Reporter: Dina Farisah, Wahyu Tri Rahmawati, Wahyu Satriani | Editor: Wahyu T.Rahmawati
JAKARTA. Rendahnya harga surat utang negara (SUN) menjadi salah satu daya tarik instrumen ini bagi para investor. Dengan harga yang murah, investor bisa mendapat imbal hasil tinggi bila berburu obligasi negara.
Koreksi harga SUN lebih dalam pada seri acuan bertenor lebih panjang. Lihat saja, hingga Kamis (31/10), harga SUN acuan seri FR0065 bertenor 20 tahun telah turun 18,77% ketimbang akhir 2012. Harga SUN seri FR0064 bertenor 15 tahun turun 17,8% pada periode yang sama.
Harga SUN seri FR0063 bertenor 10 tahun dan SUN seri FR0066 bertenor 5 tahun masing-masing turun 15,32% dan 8,72%. Penurunan harga ini lebih besar ketimbang imbal hasil tiap seri.
Kemarin, imbal hasil SUN seri FR0065 mencapai 8,06%. Imbal hasil SUN seri FR0064 sebesar 7,86%. Imbal hasil SUN seri FR0063 dan FR0066 masing-masing 7,59% dan 6,85%.

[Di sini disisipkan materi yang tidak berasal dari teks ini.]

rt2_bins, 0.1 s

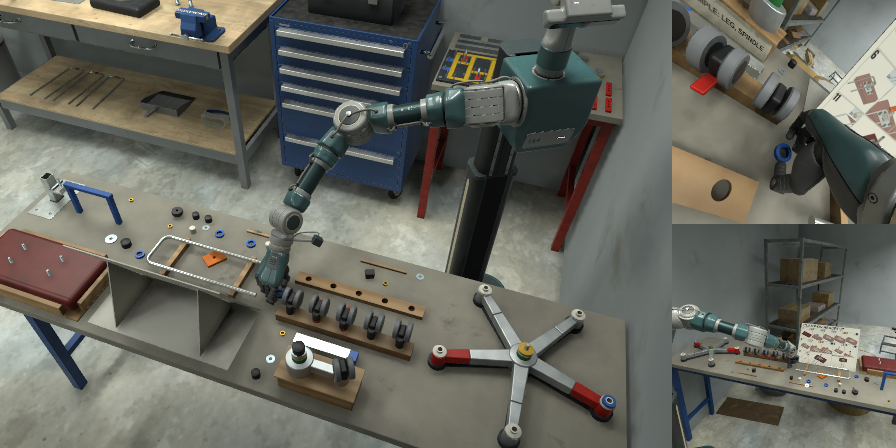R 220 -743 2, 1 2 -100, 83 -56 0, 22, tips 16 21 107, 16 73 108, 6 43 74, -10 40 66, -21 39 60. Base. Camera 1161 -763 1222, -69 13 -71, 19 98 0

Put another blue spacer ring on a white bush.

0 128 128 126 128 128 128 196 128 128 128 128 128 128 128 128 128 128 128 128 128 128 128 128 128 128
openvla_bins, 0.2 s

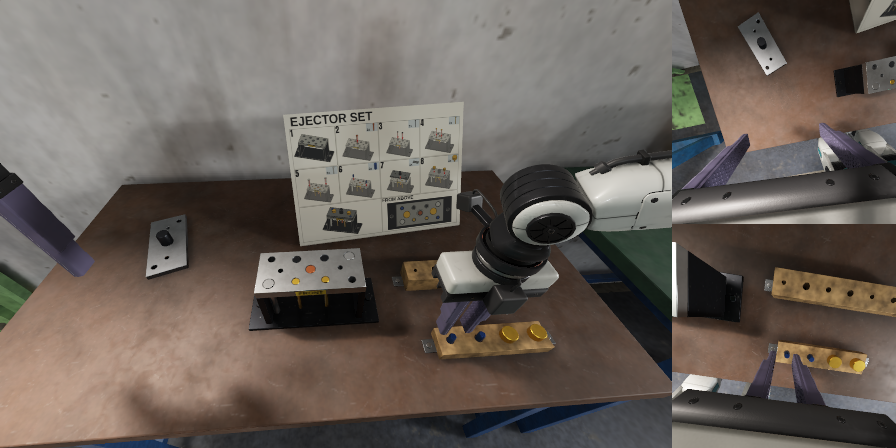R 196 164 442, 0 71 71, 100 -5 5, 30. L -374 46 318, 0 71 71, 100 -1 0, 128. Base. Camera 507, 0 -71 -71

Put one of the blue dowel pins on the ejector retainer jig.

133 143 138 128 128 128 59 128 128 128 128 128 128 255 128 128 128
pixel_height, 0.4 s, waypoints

Ariawan, analis obligasi Sucorinvest Central Gani mengatakan, hingga saat ini return obligasi negara masih minus 9% hingga minus 10% dibanding tahun lalu. Dia memperkirakan, return ini akan membaik hingga akhir tahun 2013 meski masih di bawah 0%. "Saya pikir harusnya akhir tahun bisa di angka minus 5%," kata Ariawan, kemarin.
Tidak berbeda jauh, Fakhrul Aufa, analis Indonesia Bond Pricing Agency memperkirakan, return obligasi pemerintah sepanjang tahun ini hanya akan mencapai minus 3% hingga minus 4%.

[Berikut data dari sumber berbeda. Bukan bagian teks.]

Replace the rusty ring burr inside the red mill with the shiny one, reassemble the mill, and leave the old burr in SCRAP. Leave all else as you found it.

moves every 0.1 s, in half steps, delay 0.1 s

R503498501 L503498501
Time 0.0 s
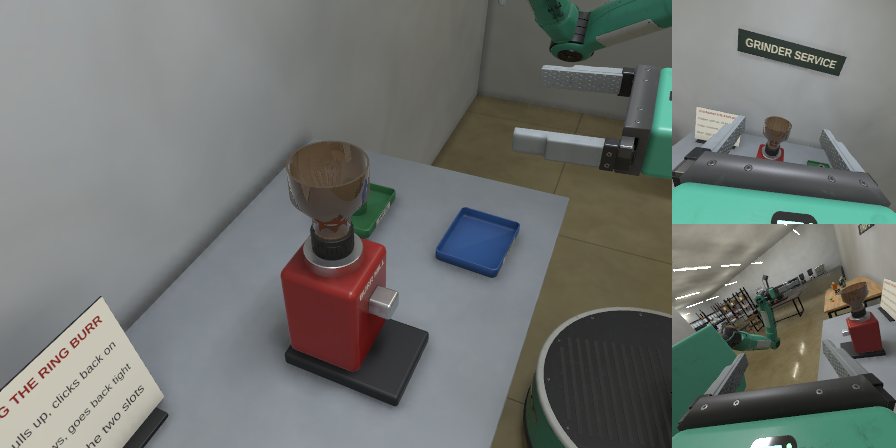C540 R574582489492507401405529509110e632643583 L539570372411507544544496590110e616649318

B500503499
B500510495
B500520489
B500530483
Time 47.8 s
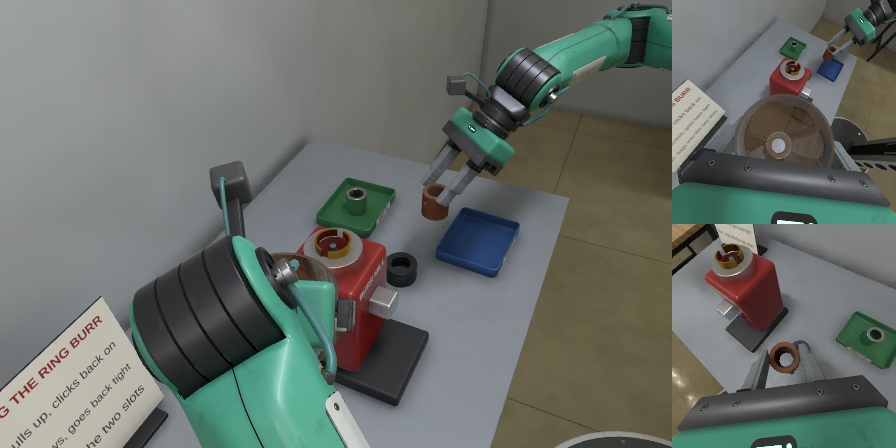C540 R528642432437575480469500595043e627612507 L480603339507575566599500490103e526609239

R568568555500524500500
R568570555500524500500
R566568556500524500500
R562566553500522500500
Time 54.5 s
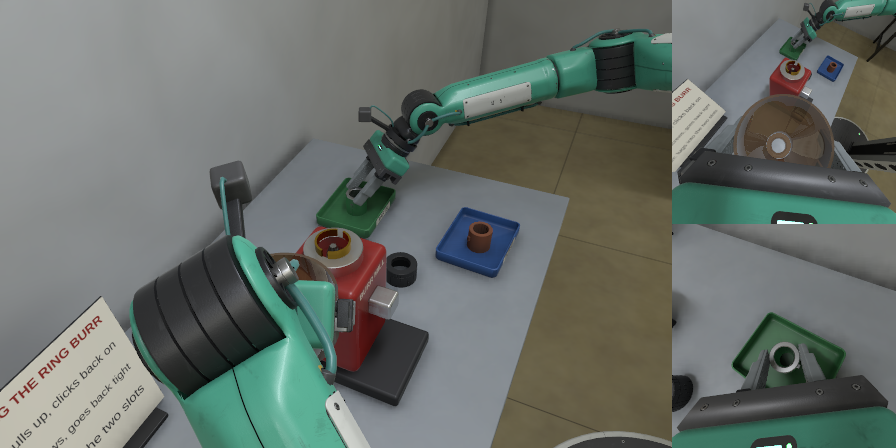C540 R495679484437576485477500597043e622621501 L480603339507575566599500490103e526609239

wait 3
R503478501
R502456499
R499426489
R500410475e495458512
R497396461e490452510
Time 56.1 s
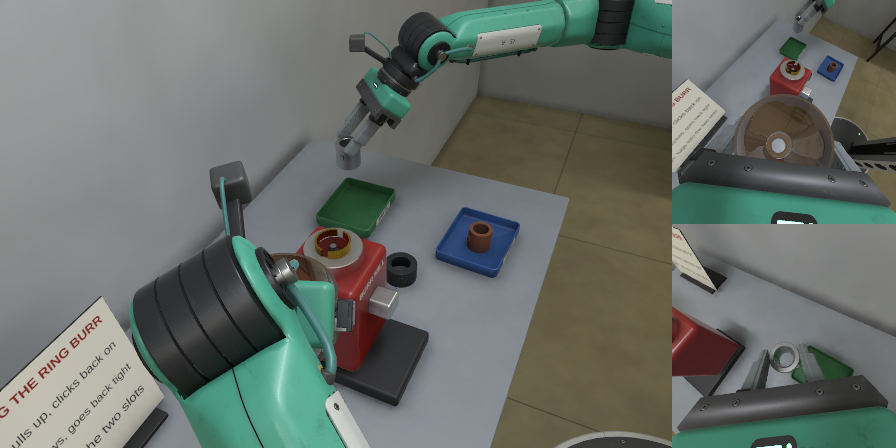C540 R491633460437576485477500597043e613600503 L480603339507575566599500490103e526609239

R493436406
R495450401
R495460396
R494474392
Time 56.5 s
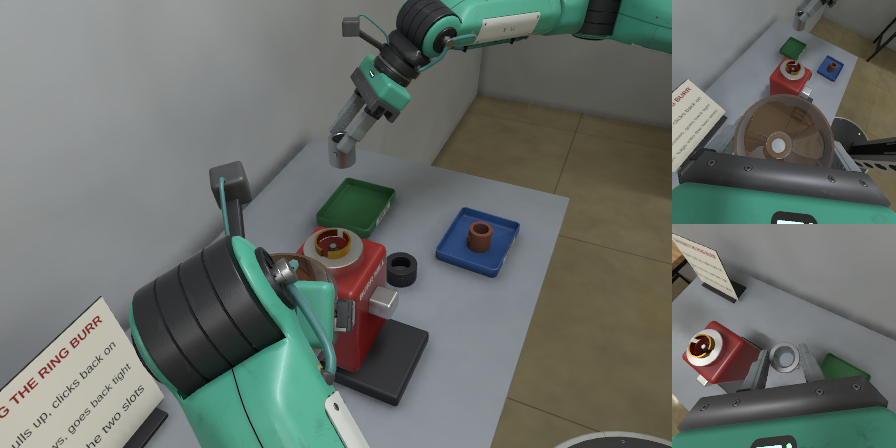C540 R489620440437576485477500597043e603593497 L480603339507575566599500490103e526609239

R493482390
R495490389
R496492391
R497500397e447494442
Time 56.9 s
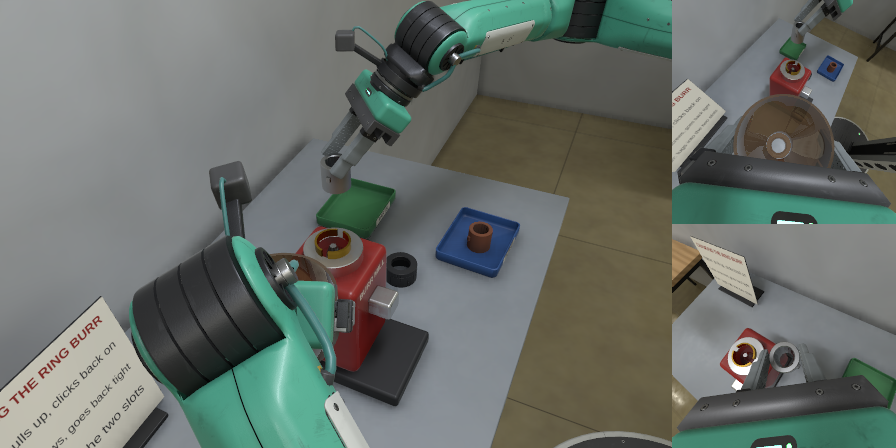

Meski tahun ini return SUN jeblok, Ariawan memperkirakan, investor bisa meraup untung pada pasar obligasi tahun depan. "Tahun depan, harganya bisa naik sekitar 8% hingga 10%," imbuh Ariawan.
Potensi kenaikan ini dihitung dengan asumsi inflasi akan rendah, BI rate berpotensi turun dan kurs rupiah menguat dibanding tahun ini.
Fakhrul mengatakan, investor masih gencar mengoleksi SUN. Berdasarkan hasil beberapa lelang SUN lalu, investor terus melakukan akumulasi di pasar obligasi. Menurut dia, SUN seri acuan merupakan yang paling diburu investor. Antusias investor juga tercermin dari jumlah penawaran yang masuk.
Josua Pardede, ekonom Bank Internasional Indonesia (BII) mengatakan, sentimen positif yang menyelimuti pasar obligasi tak terlepas dari stabilnya nilai tukar rupiah. Beberapa hari belakangan ini, rupiah berada di bawah level 11.000. Hal ini menunjukkan fundamental ekonomi Indonesia masih cukup baik dan mendorong asing menambah kepemilikannya di SUN.
Meski demikian, pasar obligasi belum sepenuhnya bullish. Beberapa sentimen domestik maupun global cukup mixed dalam mempengaruhi pergerakan yield obligasi.
Dari dalam negeri, Josua menduga, pertumbuhan ekonomi kuartal III dan IV tahun ini masing-masing sebesar 5,7% dan 5,6%. Angka ini sedikit melambat dibanding kuartal II-2013 sebesar 5,8%. Namun, kondisi defisit current account membaik. Jika pada kuartal II-2013, defisit current account 4,4% terhadap produk domestik bruto (PDB), maka pada kuartal III-2013, defisit current account mengecil antara 3,5%-3,7% terhadap PDB.
Josua menyebut ada hal-hal yang harus diwaspadai. Pertama, tekanan inflasi berpotensi naik akibat panen yang berlangsung pada saat ini di bawah ekspektasi. Naiknya harga daging selama Idul Adha turut menyumbang inflasi bulan ini. Selain itu, konsumsi masyarakat selalu meningkat menjelang akhir tahun. Ia menyarankan investor agar jeli memanfaatkan momen untuk masuk ke pasar obligasi.